While we focused our examination of the effects of loline production on leaf surface bacterial communities, it seems likely that the rhizosphere bacterial community might also be influenced by loline production. Neotyphodium infection of root tissues and loline accumulation has been noted in the roots of tall fescue (Schardl and Moon, 2003), thus making it likely that lolines are released into the rhizosphere. If true, then a very distinctive bacterial microflora might also be expected on the roots of Neotyphodium-infected grasses.

Loline consumption might also prove to be a highly useful selective trait to be exploited in establishing particular loline-catabolizing bacteria on leaf surfaces for useful purposes. For example, hydrophobic air pollutants such as phenol were shown to accumulate in the cuticle of plants where they could be more readily consumed by indigenous epiphytic bacteria (Sandhu et al., 2007).

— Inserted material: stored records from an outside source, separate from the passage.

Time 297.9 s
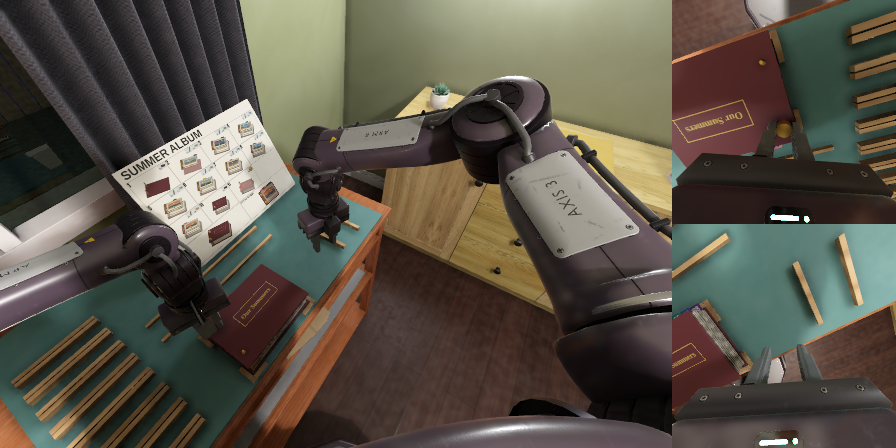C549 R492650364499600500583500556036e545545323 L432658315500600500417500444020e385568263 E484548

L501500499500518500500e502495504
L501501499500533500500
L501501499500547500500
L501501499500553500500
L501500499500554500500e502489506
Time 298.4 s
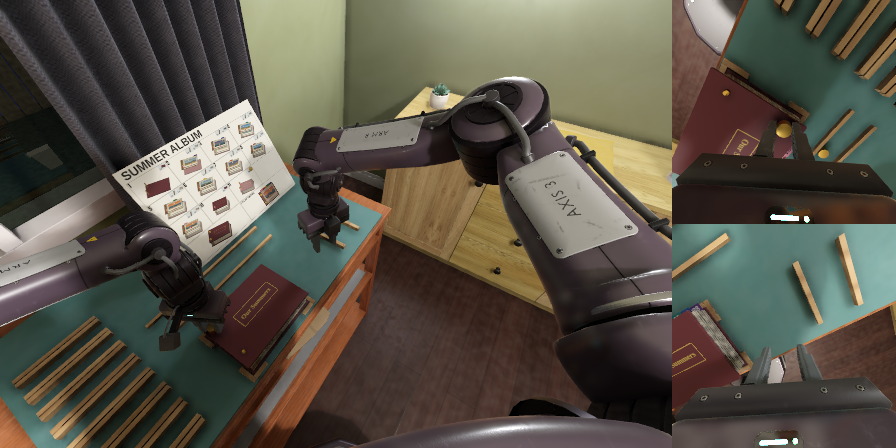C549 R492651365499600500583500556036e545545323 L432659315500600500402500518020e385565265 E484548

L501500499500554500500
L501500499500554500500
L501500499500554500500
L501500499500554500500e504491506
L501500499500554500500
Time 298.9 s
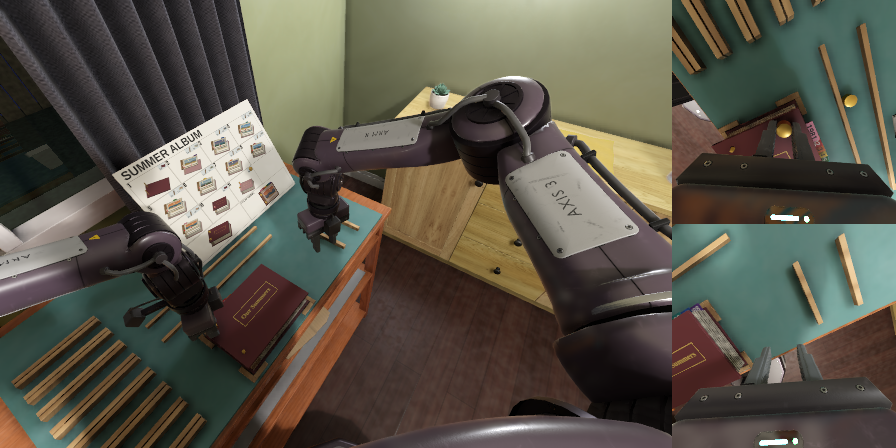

It might be possible to establish particular bacterial strains that catabolize both loline and xenobiotics on loline-containing plants; the higher population size of such strains that might be sustained due to loline enrichment might be expected to accelerate the process of bioremediation. Such a method might be both more effective and more acceptable than strategies such as the production of opines in transgenic plants to enhance opine-catabolizing bacterial strains (Wilson et al., 1995). As fescues are hardy grasses that are easily propagated, and Neotyphodium infection is a positively selected trait in such plants due to its secondary benefits to the host for insect resistance and drought tolerance (Wilkinson et al., 2000), such a naturally occurring mutualism might be readily exploited to enhance a variety of processes.